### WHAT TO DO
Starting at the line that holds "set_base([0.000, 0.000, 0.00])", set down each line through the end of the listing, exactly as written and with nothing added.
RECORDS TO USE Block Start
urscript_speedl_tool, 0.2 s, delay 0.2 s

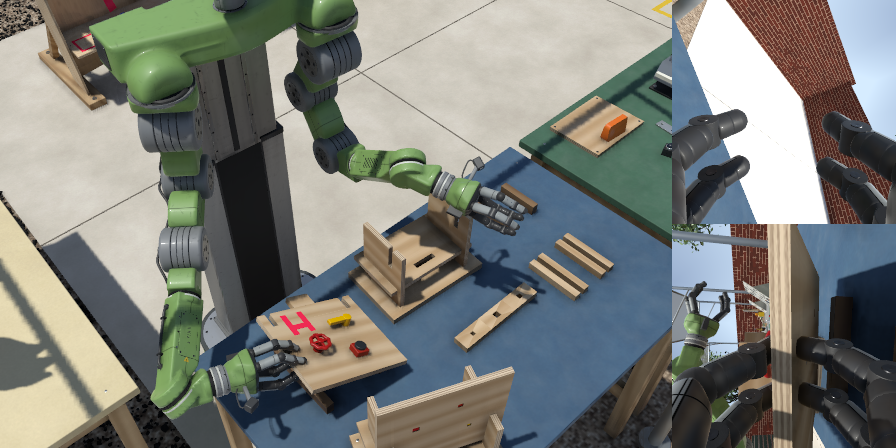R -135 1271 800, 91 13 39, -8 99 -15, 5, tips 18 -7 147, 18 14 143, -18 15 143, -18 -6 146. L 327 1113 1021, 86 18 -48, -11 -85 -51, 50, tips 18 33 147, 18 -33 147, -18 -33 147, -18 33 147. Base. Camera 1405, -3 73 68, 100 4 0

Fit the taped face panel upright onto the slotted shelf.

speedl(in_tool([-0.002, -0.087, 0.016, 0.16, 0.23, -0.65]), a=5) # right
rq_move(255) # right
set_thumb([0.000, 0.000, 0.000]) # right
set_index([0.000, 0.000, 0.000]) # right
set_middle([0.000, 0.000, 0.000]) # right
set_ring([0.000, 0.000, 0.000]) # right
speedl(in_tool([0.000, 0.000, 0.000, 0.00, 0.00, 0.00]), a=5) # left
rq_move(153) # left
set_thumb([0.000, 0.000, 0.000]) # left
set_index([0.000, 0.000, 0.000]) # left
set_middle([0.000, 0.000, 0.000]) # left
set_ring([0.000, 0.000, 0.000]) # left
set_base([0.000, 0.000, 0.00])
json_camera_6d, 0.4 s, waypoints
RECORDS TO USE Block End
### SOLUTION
set_base([0.000, 0.000, 0.00])
json_camera_6d, 0.4 s, waypoints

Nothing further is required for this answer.